There are three personalities living within Galina Vishnevskaya. One is an opera singer and actress, who in addition to stage performances, manifests her talents through literary writings and educational activities, both at the Opera Singing Center she founded in Moscow almost a decade ago and at St Petersburg's Shostakovich Museum. Another personality is an Athena-like woman warrior. And the third has to do with being the wife of a genius. Her marriage to the celebrated cellist Mstislav Rostropovich resembled the union between the domineering Hera and the soft-spoken Zeus.

On October 25 of this year, Mrs Vishnevskaya turns 85.

Life as a novel

"I sang for God, not for the audience," Vishnevskaya says. She says her life has been a happy one and that there is nothing she would want to change were she given a second chance.

"I am a happy woman, a happy mother and a happy wife," she said at a news conference hosted by RIA Novosti. "I had the happiest career one could wish for at the Bolshoi. And the two most important encounters in my life were with Mstislav Rostropovich and Dmitry Shostakovich."

Vishnevskaya's life resembles an adventure novel. She describes her experiences in her autobiography, "Galina. A life story," which was released in the West in 1982. The first Russian edition was released in the early 1990s, and a second edition has just come off the press.

Vishnevskaya recalls U.S. Senator Edward Kennedy saying that her book opened his eyes to Russia.  She says she was compelled to write it.

In interviews, Western reporters would often ask her why she and her husband had left the Soviet Union. To avoid endless explanations, she decided to tell it all in an autobiography.

The diva hopes that the new edition of “Galina. A life story” will allow younger Russians to discover what everyday life in the Soviet Union was like.

This book is a compelling read, as is the autobiography of one of her contemporaries, the ballerina Maya Plisetskaya. 

Both women write with artistry, expressing their lyricism, intuition, skepticism and at times, narcissism – a feature that the grand dames of theater can be easily forgiven. 

Both biographies resemble novels, each with a talented, energetic and independent heroine who overcomes enormous obstacles on her way to self-realization, winning the love and admiration of millions. The difficulties make this Cinderella-like heroine even stronger and more determined. Her high emotions and sensitivity resonate with common sense and savvy.

Innovation and imitation

Vishnevskaya joined the Bolshoi Opera in 1952, as a “professional par excellence,” according to Boris Pokrovsky, the company’s artistic director at the time.

“I’ve been in the arts since the age of 17, since 1944, and before my arrival at the Bolshoi, I spent some time working at the Operetta Theater,” Vishnevskaya says. “I had already acquired some freedom of acting by then. These days, conservatory graduates cannot even move around the stage with grace. ”

The Russian diva, who has worked at all of the world’s major opera houses, now shares her expertise with aspiring singers at the Opera Singing Center, which was founded nine years ago. “I teach them to sing and to work toward achieving a supreme quality in everything they do.”

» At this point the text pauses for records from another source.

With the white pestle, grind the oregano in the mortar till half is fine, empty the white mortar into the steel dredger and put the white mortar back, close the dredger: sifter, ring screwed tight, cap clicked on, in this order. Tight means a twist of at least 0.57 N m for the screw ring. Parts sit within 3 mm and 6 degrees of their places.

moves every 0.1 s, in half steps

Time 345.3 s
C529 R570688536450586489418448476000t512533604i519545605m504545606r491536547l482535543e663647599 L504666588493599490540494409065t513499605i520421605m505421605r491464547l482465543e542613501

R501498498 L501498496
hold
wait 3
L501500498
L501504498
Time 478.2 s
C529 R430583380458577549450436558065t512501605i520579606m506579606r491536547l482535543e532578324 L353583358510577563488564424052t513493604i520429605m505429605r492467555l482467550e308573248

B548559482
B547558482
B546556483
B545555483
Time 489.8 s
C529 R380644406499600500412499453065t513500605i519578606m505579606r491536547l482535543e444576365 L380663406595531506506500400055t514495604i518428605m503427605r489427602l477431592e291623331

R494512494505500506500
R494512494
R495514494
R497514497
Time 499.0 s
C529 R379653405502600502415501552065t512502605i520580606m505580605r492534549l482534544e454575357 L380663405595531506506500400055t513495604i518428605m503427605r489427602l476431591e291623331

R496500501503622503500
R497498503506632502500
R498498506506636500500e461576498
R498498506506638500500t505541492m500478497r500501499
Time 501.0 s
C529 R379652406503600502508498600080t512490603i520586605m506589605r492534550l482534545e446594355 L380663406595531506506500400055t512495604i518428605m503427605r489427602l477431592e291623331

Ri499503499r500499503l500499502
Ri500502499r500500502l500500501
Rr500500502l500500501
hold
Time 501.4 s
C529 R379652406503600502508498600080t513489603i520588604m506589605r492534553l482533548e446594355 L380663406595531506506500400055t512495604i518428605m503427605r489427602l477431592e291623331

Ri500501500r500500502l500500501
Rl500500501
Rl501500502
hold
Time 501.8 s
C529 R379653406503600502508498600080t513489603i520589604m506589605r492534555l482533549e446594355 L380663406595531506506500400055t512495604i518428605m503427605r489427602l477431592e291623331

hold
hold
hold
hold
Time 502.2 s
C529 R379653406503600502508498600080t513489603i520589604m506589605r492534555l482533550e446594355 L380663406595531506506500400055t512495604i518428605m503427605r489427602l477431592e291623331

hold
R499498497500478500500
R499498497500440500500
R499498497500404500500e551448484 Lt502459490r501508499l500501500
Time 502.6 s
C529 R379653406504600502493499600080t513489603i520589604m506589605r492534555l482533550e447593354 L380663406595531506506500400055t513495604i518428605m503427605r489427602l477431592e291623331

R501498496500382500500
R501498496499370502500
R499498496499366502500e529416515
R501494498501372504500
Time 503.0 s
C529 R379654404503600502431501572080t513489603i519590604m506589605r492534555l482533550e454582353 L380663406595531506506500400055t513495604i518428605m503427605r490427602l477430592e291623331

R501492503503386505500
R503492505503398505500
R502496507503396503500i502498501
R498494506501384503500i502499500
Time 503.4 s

Vishnevskaya performed at the Bolshoi in the 1950s and ‘60s. There, she became the first-ever interpreter of operatic parts, such as Natasha Rostova in Sergei Prokofiev’s “War and Peace,” and of Dmitri Shostakovich’s vocal cycles. Her interpretation of the title part in Shostakovich’s opera, “Katerina Izmailova,” remains unmatched to this day. She appeared in the same role in the 1966 screen version, directed by Mikhail Shapiro.

Vishnevskaya resumed her cinematic career years later, appearing in Alexander Sokurov’s 2007 film, “Alexandra.” In this film, she plays a grandmother who goes to visit her grandson, an officer serving in Chechnya, and gradually grows accustomed to that very peculiar life in a military township. “This was a very interesting experience, an ‘adult,’ serious role,” she says.

Pokrovsky offered perhaps the most accurate and precise assessments of Vishnevskaya’s operatic interpretations. His essay about the diva is included in the second Russian edition of “Galina. A life story.”

Pokrovsky remarked that some of Vishnevskaya’s interpretations were both inventive and innovative (such as Kupava in “The Snowmaiden,” and Polina in Prokofiev’s “The Gambler,” to name a few), while in other cases, she imitated earlier examples (Violetta in “La Traviata,” Aida, Madama Butterfly).

Life in exile

Through the late 1960s, Vishnevskaya described herself as "happy and satisfied as an artist.” But things changed dramatically at the turn of the decade, when she and her husband faced persecution for providing refuge to Alexander Solzhenitsyn, the author of the “Gulag Archipelago”. Many of their concert tours were cancelled, and their recordings were banned from the radio. They ended up leaving the country in 1974, and lost their Soviet citizenship four years after their departure.

Rostropovich later recalled that it was his wife who enabled him to live through those years of persecution, that artistic vacuum, and the subsequent difficulties during their period of emigration.

“She has always resembled the ancient Greek goddess Hera, with her strong character, her ability to impose order on life and to overcome panic,” a journalist close to the family told me.

The years that they spent in France, the UK and in the United States (for many years Rostropovich was the Music Director of the National Symphony Orchestra in Washington, DC) brought with them some important privileges, including freedom, money and new projects. But nowhere in the West did Vishnevskaya find a theater where, like at the Bolshoi, she would feel at home and where she could become master over a diverse operatic repertoire.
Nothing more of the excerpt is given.